Mission enhancing capabilities for science-driven exploration extravehicular activity derived from the NASA BASALT research program

Abstract

The NASA-funded Biologic Analog Science Associated with Lava Terrains (BASALT) program is investigating candidate Mars extravehicular activity (EVA) concepts of operations and capabilities through science-driven terrestrial fieldwork under Mars-mission operational constraints. The third BASALT field test consisted of ten simulated EVAs in the Kilauea Caldera and Kilauea Iki regions of Hawai’i in November 2017. Each EVA included two extravehicular (EV) crewmembers completing real (non-simulated) geobiochemical science objectives (e.g., collecting detailed imagery and scientific instrument data and extracting samples of basalt for further laboratory investigations), two intravehicular crewmembers who supported the EV crew in real-time, and a Mission Support Center comprised of remote scientists and operators who provided scientific expertise during the EVAs across Mars-relevant communication latencies.
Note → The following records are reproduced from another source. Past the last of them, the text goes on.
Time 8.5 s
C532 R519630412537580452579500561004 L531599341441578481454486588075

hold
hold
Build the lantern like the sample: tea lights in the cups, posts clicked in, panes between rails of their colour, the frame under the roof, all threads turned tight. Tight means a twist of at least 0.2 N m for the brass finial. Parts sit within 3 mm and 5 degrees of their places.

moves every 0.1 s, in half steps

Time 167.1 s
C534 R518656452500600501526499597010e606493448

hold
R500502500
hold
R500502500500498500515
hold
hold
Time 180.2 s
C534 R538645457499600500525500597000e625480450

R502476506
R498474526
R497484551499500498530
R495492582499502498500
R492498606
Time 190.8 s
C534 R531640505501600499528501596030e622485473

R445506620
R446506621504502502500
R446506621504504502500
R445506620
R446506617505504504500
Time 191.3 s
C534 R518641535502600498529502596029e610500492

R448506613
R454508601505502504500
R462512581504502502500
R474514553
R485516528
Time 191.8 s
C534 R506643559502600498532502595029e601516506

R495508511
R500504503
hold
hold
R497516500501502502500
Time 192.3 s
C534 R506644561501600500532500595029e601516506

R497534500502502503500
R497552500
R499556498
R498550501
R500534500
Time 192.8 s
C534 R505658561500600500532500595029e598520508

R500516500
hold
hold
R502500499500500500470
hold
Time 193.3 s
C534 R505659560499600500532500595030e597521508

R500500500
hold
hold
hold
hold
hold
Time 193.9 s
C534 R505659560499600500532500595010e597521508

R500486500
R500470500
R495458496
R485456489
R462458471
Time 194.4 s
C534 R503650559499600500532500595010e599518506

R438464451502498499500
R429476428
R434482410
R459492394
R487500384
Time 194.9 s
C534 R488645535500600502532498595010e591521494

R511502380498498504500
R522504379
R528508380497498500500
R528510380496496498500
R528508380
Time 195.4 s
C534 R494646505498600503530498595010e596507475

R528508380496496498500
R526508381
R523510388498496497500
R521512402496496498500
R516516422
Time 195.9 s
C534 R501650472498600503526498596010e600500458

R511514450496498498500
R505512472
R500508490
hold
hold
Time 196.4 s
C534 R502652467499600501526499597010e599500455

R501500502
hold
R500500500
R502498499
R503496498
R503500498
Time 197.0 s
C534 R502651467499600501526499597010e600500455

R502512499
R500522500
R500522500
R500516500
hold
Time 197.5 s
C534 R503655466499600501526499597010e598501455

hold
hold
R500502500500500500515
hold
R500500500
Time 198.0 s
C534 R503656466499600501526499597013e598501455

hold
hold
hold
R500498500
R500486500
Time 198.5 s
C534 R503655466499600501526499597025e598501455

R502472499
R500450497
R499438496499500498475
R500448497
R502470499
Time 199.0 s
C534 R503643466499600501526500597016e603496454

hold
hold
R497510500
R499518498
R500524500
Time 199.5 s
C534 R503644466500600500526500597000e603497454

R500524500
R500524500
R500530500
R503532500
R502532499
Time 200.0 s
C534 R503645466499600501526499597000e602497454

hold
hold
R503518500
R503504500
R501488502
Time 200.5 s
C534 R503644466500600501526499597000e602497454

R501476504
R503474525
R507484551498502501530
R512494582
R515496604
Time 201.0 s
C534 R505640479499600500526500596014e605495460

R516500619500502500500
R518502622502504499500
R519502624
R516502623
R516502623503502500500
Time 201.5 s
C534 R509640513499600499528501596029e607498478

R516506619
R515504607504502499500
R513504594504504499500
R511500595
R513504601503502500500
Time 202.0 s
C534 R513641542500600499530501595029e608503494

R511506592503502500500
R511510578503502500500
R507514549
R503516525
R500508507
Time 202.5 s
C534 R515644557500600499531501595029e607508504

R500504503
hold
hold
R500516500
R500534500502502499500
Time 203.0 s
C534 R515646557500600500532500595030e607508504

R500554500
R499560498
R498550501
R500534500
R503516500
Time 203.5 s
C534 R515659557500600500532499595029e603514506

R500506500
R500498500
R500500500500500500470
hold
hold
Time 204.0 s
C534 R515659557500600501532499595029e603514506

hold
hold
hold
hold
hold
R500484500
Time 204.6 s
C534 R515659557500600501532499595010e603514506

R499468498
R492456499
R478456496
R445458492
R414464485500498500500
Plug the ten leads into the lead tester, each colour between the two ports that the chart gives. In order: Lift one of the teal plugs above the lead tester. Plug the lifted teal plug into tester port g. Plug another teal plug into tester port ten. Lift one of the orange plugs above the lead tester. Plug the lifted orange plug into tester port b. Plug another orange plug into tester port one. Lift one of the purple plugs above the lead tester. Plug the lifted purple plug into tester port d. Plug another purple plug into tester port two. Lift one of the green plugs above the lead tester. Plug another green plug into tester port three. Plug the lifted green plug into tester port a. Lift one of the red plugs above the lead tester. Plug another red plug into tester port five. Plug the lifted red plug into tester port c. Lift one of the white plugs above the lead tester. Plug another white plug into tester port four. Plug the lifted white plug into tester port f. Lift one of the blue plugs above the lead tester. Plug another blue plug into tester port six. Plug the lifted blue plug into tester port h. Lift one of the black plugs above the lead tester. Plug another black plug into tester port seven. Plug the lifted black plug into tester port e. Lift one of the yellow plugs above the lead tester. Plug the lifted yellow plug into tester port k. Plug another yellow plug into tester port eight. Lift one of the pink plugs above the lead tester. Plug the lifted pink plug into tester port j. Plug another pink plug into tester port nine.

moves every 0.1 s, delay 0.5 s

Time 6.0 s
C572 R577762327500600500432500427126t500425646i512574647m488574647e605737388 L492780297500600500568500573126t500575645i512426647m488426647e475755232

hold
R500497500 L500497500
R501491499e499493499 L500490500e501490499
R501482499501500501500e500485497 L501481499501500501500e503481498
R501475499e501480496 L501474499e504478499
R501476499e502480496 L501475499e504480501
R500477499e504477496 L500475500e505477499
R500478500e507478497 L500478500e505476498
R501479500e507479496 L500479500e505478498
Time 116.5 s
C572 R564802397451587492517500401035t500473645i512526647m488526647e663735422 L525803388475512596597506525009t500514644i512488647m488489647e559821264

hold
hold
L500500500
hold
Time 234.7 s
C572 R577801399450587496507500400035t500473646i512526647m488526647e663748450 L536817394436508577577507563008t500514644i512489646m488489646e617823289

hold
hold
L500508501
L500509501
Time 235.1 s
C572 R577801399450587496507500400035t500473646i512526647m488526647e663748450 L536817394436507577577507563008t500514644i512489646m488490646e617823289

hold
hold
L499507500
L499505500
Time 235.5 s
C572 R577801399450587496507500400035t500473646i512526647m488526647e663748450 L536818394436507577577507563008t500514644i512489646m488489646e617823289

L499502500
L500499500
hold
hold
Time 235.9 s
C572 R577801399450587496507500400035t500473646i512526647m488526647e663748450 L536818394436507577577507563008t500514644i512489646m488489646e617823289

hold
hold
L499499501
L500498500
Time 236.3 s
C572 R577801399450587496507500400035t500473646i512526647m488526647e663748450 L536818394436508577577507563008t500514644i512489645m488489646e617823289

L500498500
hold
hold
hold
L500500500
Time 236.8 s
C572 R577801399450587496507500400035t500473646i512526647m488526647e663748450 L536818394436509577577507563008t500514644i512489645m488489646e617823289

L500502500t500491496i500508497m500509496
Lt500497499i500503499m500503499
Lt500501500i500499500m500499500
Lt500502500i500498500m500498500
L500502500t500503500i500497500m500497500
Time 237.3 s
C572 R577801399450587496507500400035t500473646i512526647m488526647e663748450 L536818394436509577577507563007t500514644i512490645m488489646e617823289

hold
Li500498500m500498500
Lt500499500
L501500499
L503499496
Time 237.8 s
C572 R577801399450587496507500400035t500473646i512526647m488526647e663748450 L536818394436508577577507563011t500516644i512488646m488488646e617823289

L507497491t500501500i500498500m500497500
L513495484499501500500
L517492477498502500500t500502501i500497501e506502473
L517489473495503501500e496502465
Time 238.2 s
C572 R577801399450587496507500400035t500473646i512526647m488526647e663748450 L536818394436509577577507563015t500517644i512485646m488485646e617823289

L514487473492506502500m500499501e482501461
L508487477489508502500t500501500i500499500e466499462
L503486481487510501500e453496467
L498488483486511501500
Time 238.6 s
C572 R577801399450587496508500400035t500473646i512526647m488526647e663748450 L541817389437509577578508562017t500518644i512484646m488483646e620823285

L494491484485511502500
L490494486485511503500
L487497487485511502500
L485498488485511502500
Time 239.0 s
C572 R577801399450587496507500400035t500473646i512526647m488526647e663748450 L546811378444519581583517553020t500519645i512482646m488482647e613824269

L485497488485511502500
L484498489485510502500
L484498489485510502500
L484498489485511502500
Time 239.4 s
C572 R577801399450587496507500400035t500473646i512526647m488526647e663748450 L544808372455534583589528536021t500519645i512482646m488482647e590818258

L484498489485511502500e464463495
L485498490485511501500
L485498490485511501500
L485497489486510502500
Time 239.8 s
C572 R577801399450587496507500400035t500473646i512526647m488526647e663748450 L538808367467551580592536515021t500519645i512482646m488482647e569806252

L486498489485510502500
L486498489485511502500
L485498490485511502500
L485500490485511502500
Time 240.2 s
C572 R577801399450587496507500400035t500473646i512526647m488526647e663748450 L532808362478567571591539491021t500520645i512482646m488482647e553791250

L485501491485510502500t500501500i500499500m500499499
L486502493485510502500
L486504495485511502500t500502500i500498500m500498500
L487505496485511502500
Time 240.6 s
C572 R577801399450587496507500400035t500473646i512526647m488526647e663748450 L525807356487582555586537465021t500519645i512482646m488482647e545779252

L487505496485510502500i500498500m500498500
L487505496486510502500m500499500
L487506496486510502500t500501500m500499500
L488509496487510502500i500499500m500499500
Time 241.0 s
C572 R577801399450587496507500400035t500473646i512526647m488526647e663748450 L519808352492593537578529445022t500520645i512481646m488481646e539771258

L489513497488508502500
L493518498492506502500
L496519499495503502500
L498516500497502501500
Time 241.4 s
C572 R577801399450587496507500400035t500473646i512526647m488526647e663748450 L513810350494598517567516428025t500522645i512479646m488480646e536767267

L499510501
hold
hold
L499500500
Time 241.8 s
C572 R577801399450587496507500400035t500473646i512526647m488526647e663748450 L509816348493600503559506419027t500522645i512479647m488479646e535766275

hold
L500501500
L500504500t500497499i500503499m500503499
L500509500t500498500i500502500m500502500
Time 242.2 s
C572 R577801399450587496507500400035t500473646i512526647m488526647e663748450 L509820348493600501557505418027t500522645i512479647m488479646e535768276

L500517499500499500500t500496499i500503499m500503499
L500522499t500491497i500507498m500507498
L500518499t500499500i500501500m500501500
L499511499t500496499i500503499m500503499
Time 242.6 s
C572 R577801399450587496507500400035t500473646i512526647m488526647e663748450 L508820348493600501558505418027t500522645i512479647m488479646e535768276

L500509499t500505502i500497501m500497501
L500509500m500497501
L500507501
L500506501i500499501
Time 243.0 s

Throughout this field test, a series of new capabilities, including high-resolution panoramic imagery, mobile automated light detection and ranging data, immersive mixed-reality terrain models, and augmented-reality field systems for terrain navigation and annotation, were incorporated and evaluated during the mission simulation for their ability to enable and enhance science. The value provided by these capabilities was assessed using a variety of objective and subjective technology impact metrics, including detailed EVA task timing data, space-to-ground interaction data, and heritage subjective assessments of capability assessment (a measure of the potential for mission enhancement), simulation quality (a measure of simulation fidelity), and acceptability (including the specification of desired, warranted, and required improvements). In general, these capabilities were rated at least moderately enhancing for future planetary EVA, meaning that they are likely to moderately enhance one of more aspects of EVA or significantly enhance EVA on rare occasions. A number of specific improvements to these capabilities were identified, which warrant further development and testing, and several complementary future studies are proposed. Together, these data provide critical knowledge to help meet design challenges associated with future science-driven planetary EVA. While this paper specifically focuses on applications for future human spaceflight exploration, many of the results and lessons learned are also applicable to present-day terrestrial scientific fieldwork.